Einhorn also recorded the tiniest of errors in the kitchen – no tasting spoons at a cook’s station and a partially filled pepper grinder.
“Which is fine for here,” Einhorn said. But on the big night, that could cost a critical minute or two, which could throw off the timing, up his own anxiety or that of his crew, and who knows what else.
Einhorn also consulted with South Hampton Roads chefs who had cooked at the Beard House before him.
Sam McGann, of River Stone Chophouse and Vintage Tavern, both in Suffolk, told him to try to relax and do what he does best.
Todd Jurich, of Todd Jurich’s Bistro in Norfolk and Todd Jurich’s 21st Century Burger Bar in Virginia Beach, stressed organization.
Jerry Weihbrecht, of Zoës Steak & Seafood in Virginia Beach, offered culinary contacts in New York and a loan of as many coolers as Einhorn needed.
Last week, Einhorn and his staff packed a wall of coolers with Rappahannock oysters, Dave & Dee’s mushrooms, cheeses from Meadow Creek Dairy in western Virginia, spices, truffles and sun-dried tomatoes – every morsel that he’d be serving at the house.
All that – plus Einhorn’s favorite Miyabi utility knife and Wusthof paring knife – went into a rented van, and they headed north, where surprises awaited.
First, there was the size of the kitchen where Einhorn and nine assistants would work. The whole area was the size of the open kitchen at Terrapin.
Then he learned one diner had a nut allergy and another couldn’t have gluten.
“I thought, ‘I’ve got a pasta course. What am I going to serve this lady?’?”
And despite his double checklist system, Einhorn forgot his chef’s shoes.
But the Beard House kitchen was a dream, stocked with the finest cookware and equipment. The staff members were polished professionals, including a kitchen steward who stood at the ready with clean, hot plates the instant Einhorn needed them.
Assisting Einhorn were several locals – sous chef Jarrett Freeman and line cooks Alberto Balderas, ODU chef Jeffrey Fleishman, Billy Page and Einhorn’s former sous chef Helen Ward.

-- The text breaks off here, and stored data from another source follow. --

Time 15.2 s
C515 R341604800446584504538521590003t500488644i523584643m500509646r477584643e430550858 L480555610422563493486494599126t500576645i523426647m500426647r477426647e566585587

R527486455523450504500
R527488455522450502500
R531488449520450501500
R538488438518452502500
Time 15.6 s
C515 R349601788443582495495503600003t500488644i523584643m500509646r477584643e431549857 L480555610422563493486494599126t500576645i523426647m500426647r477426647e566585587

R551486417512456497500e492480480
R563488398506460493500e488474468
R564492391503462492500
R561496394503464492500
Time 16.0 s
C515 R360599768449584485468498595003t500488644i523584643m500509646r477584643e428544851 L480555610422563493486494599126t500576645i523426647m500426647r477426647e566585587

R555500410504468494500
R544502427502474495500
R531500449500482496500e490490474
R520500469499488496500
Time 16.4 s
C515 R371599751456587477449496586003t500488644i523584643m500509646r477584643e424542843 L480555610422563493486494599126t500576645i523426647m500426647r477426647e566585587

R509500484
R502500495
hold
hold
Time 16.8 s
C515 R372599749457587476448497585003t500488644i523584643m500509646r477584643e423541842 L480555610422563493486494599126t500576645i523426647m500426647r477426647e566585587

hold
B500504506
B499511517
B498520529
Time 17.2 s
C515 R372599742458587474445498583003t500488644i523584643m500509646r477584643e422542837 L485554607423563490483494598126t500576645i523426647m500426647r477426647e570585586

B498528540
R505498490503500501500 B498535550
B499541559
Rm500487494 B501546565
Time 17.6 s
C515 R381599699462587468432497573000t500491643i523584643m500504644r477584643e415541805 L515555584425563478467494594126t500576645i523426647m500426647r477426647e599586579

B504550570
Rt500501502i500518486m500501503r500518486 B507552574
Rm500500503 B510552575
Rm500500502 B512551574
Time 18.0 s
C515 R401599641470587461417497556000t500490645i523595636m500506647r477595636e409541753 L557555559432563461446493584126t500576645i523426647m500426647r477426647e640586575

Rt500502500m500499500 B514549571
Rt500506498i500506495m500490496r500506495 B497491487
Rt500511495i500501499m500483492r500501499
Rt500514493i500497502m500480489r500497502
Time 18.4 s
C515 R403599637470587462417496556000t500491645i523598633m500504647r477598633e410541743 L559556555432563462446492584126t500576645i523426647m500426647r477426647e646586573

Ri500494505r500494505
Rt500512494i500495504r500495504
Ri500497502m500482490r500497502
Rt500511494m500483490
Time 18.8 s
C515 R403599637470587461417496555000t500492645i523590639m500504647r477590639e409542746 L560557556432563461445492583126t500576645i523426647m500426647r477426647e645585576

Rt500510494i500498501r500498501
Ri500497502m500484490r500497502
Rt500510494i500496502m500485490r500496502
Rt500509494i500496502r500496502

On the Tuesday night after Thanksgiving, the moment before his symphony started, Einhorn felt a knot in his gut. He thought, “I’m at the Beard House now. This is my A-game. Let’s go.”
“After that, things started clicking,” he said. “We had a good flow, the sauces were tight and everything was looking good.”
Afterward, Einhorn left the crew to finish the cabernet while he followed a Beard House tradition, making rounds of the dining room, answering questions from guests, who paid between $130 and $170 per person.
Einhorn figures his cost at about $15,000 for food, hotel rooms, transportation and closing his restaurant for a night.
More than worth it, he said.
“It was intense, and I don’t know if I’d do it again. It was an honor to be asked. One of those once-in-a-lifetime things.”